Somatic and Stem Cell Bank to Study the Contribution of African Ancestry to Dementia: African iPSC Initiative

Abstract

Introduction: Africa, home to 1.4 billion people and the highest genetic diversity globally, harbors unique genetic variants crucial for understanding complex diseases like neurodegenerative disorders. However, African populations remain underrepresented in induced pluripotent stem cell (iPSC) collections, limiting the exploration of population-specific disease mechanisms and therapeutic discoveries.

Methods: To address this gap, we established an open-access African Somatic and Stem Cell Bank.

Results: In this initial phase, we generated 10 rigorously characterized iPSC lines from fibroblasts representing five Nigerian ethnic groups and both sexes. These lines underwent extensive profiling for pluripotency, genetic stability, differentiation potential, and Alzheimer's disease and Parkinson's disease risk variants. CRISPR/Cas9 technology was used to introduce frontotemporal dementia-associated MAPT mutations (P301L and R406W).

Discussion: This collection offers a renewable, genetically diverse resource to investigate disease pathogenicity in African populations, facilitating breakthroughs in neurodegenerative research, drug discovery, and regenerative medicine.

Keywords: African ancestry; Alzheimer’s disease; CRISPR/Cas9; Induced pluripotent stem cells; Parkinson’s disease; cell bank; fibroblasts; frontotemporal dementia; polygenic risk scores.

Figure 1:. Establishing an African Somatic and Stem Cell Bank.

A. Map of Nigeria Indicating biopsy collection site (yellow) in the state of Yobe. Ethnic groups participating in the study indicated along with their regional distribution. Pink square, Babur. Green hexagon, Fulfude. Red circle, Hausa. Blue star, Kanuri. Yellow triangle, Kare-Kare. B. Workflow to transform skin biopsies into fibroblasts and induced pluripotent stem cells (iPSC).

Figure 2:. Characterization of iPSC lines from African Somatic and Stem Cell Bank.

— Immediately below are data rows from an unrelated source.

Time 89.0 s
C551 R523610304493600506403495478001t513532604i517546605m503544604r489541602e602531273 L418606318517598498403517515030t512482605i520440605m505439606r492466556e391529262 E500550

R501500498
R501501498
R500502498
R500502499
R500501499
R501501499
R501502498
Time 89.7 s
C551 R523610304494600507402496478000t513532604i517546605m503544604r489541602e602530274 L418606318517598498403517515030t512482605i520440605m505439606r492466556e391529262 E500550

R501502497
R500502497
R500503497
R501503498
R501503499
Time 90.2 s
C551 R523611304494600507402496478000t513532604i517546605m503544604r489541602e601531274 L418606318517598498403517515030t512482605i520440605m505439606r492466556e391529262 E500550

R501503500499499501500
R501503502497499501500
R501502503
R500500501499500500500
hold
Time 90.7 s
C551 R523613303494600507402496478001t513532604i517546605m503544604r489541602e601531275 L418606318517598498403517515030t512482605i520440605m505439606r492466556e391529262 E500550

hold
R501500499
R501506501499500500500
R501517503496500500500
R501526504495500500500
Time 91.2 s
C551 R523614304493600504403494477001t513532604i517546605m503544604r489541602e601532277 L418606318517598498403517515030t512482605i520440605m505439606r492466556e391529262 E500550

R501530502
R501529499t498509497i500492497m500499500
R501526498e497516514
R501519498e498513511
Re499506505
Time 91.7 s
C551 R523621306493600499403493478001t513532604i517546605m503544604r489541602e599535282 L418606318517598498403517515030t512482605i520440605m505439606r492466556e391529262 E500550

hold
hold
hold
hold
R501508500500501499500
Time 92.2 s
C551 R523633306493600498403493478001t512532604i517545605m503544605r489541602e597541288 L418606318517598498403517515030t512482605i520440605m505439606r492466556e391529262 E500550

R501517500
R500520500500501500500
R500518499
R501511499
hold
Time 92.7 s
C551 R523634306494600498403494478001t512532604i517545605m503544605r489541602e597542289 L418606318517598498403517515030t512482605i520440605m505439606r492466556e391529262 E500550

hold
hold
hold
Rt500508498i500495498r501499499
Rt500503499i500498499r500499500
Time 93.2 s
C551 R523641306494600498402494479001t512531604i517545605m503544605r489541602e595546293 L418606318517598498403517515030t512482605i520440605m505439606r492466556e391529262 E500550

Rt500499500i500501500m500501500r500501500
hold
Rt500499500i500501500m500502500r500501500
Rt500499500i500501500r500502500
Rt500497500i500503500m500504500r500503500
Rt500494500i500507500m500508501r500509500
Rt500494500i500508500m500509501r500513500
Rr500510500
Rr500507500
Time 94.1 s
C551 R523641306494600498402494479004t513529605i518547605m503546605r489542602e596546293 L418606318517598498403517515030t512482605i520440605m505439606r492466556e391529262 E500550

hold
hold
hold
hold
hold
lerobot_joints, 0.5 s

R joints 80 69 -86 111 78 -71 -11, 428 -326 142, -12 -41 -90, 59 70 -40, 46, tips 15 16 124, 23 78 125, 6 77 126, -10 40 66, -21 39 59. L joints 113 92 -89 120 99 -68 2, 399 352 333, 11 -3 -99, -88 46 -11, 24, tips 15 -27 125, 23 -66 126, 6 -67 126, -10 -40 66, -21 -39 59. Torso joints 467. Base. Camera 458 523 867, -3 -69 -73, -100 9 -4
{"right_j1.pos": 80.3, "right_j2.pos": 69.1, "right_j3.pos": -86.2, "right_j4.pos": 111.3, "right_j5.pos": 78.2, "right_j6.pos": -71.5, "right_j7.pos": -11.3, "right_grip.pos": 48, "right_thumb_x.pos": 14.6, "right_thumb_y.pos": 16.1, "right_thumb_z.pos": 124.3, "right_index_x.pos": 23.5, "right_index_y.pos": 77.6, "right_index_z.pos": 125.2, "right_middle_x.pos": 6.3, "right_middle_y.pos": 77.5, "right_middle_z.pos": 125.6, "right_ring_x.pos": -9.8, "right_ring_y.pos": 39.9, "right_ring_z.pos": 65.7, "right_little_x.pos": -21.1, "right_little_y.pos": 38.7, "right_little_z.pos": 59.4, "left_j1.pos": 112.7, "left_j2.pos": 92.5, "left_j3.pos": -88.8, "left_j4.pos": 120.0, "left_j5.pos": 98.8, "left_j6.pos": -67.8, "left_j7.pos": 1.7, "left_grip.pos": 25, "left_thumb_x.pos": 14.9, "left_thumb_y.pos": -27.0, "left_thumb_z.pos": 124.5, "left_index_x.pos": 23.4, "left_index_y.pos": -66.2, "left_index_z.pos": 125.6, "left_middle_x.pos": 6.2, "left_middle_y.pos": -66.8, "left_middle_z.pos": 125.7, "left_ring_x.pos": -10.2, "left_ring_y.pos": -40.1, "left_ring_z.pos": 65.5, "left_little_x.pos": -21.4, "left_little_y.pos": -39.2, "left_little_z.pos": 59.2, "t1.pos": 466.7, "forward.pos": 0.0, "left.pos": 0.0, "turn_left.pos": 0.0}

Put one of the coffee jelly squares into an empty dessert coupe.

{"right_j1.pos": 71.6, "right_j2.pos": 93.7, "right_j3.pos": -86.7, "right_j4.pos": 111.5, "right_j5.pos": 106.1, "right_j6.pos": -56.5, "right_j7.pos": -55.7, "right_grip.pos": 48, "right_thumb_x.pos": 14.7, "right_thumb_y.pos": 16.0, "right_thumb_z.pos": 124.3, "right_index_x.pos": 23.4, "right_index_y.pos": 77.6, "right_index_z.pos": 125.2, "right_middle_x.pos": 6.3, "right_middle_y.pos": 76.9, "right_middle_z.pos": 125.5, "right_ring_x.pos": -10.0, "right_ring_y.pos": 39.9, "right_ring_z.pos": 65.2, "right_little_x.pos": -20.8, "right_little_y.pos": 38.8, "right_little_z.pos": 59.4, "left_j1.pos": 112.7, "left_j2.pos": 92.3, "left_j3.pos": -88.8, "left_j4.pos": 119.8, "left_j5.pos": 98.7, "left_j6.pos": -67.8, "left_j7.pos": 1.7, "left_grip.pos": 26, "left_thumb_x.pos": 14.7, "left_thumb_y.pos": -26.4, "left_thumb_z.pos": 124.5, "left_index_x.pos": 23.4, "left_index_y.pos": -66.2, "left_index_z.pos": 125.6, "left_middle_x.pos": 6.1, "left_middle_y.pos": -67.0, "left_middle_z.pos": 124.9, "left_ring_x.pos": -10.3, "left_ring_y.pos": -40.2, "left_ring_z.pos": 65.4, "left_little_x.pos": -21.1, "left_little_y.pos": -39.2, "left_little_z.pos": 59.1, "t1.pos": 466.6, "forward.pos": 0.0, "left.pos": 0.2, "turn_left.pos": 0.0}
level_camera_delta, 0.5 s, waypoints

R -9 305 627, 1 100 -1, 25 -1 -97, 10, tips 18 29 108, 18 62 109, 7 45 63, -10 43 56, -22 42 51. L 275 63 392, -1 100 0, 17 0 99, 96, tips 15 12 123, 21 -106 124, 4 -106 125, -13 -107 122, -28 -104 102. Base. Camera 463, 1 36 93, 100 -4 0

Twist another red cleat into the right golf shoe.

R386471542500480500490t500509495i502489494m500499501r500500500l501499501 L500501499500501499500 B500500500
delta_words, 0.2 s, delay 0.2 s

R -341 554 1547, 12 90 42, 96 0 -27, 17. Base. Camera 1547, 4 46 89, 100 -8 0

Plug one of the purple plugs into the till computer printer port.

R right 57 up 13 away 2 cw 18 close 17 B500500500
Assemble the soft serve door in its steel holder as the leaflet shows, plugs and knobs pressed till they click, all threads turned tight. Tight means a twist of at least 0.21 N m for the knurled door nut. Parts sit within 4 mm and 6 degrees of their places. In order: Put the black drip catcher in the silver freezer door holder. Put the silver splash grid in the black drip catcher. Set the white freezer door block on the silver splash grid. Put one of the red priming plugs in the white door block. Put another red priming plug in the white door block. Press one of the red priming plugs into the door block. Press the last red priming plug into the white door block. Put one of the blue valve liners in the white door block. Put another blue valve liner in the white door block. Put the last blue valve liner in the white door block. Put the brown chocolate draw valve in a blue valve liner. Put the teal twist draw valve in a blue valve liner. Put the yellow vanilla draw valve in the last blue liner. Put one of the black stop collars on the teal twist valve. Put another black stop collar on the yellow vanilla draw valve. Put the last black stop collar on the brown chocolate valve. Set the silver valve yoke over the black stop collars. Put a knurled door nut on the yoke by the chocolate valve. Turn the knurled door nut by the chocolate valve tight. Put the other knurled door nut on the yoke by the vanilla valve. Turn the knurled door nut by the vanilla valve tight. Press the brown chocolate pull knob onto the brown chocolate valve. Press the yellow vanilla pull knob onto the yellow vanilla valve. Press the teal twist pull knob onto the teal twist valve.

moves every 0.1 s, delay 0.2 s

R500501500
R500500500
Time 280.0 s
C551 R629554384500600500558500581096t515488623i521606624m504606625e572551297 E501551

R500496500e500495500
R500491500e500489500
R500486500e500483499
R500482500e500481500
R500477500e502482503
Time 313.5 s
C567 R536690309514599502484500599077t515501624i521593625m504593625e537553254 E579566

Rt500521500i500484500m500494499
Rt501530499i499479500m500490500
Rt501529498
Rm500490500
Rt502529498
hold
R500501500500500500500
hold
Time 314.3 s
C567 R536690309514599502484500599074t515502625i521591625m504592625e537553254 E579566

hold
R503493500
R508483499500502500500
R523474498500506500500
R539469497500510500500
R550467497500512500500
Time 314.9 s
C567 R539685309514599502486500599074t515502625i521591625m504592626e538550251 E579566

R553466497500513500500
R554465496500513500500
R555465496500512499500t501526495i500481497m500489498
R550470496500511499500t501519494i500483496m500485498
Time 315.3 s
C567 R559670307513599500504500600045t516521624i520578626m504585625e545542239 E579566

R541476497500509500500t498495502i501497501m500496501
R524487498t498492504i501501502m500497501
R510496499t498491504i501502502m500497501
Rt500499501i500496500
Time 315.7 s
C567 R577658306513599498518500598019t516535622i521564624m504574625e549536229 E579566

Representative characterization data featuring iPSC BA-001.1 A. Phase-contrast images showing cultured iPSCs. B. qPCR for pluripotency markers. C. Immunocytochemistry for pluripotency markers OCT4, SOX2, SSEA4, and TRA-1–60. D. G-band karyotyping reveals no chromosomal abnormalities. See Supplemental Figures 1–10 for characterization of all iPSC described in this study.

Figure 3:. Genomic Profiling of iPSC lines from African Somatic and Stem Cell Bank.

A. Workflow. B-I. Genetic analyses of iPSC. B. Principal component analysis (PCA) of common genetic variants measured in unique iPSC lines (gray, cohort) compared to 1000 Genomes reference: Africans (AFR), Admixed Americans (AMR), East Asians (EAS), Europeans (EUR), South Asians (SAS). C. Frequency of APOE genotypes among iPSC lines. D-I. Polygenic Risk Scores (PRS). D-E. Distribution of PRS represented using reference (salmon, REF) and iPSC samples (cyan, TRG). G-H. Distribution of PRS represented based on Nigerian ethnic group. D, G. PRS for Alzheimer’s disease (AD) including the APOE gene locus. E, H. PRS for AD excluding the APOE gene locus. F, I. PRS for Parkinson’s disease (PD). J. Principal component analysis of transcriptomic data generated from iPSCs (500 most variable gene transcripts). Blue, female. Red, male.

Figure 4:. Genome engineering of the MAPT locus in iPSC BA-001.1.

A. Workflow. B-D. BA-001.1 was edited from MAPT WT/WT to MAPT P301L/WT using CRISPR/Cas9. Characterization for one of the resulting clones: BA-001.1.P301L Δ1D01. B. Sanger sequencing illustrating the heterozygous engineered SNP. C. Immunocytochemistry for pluripotency markers OCT4, SOX2, SSEA4, and TRA-1–60. D. G-band karyotyping reveals no chromosomal abnormalities. E-F. BA-001.1 was edited from MAPT WT/WT to MAPT R406W/WT using CRISPR/Cas9. Characterization for one of the resulting clones: BA-001.1.R406W ^Δ1C09. E. Sanger sequencing illustrating the heterozygous engineered SNP. F. Immunocytochemistry for pluripotency markers OCT4, SOX2, SSEA4, and TRA1. G. G-band karyotyping reveals no chromosomal abnormalities.